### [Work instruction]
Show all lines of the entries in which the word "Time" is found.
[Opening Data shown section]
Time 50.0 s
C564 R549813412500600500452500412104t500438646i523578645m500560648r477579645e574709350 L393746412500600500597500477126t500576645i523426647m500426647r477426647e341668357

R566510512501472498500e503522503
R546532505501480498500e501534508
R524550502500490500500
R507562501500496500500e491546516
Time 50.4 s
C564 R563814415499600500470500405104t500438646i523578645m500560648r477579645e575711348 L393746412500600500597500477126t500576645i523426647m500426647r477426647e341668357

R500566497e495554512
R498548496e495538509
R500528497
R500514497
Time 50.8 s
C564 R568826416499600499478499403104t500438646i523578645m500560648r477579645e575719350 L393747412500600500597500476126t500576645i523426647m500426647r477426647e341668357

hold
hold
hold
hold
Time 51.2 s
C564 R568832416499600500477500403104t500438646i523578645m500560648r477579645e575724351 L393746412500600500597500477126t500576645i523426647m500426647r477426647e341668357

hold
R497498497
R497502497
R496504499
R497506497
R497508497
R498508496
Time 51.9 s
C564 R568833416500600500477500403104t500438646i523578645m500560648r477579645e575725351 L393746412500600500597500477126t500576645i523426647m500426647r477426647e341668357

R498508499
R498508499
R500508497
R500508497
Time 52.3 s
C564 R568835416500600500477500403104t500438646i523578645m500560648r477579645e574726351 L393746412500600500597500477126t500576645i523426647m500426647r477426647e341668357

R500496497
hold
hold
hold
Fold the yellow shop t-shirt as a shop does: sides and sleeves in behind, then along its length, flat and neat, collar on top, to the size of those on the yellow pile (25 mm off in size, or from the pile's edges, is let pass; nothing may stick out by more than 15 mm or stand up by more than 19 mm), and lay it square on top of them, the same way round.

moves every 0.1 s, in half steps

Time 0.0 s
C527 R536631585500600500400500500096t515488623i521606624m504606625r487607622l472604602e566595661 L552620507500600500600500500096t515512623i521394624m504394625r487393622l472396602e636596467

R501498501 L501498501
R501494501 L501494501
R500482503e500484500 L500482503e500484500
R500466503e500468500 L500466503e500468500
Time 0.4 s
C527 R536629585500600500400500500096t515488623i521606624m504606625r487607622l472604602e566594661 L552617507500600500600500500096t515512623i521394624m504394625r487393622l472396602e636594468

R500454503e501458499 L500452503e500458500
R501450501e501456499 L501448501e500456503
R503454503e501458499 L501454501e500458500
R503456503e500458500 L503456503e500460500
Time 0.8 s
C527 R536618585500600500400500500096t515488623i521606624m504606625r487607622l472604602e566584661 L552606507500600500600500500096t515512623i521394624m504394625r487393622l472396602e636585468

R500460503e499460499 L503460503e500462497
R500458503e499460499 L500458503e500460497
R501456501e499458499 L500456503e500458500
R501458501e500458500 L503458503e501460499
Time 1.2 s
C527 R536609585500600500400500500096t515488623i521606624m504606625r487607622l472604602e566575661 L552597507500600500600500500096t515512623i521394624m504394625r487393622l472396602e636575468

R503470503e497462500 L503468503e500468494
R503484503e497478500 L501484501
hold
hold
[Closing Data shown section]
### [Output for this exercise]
Time 50.0 s
Time 50.4 s
Time 50.8 s
Time 51.2 s
Time 51.9 s
Time 52.3 s
Time 0.0 s
Time 0.4 s
Time 0.8 s
Time 1.2 s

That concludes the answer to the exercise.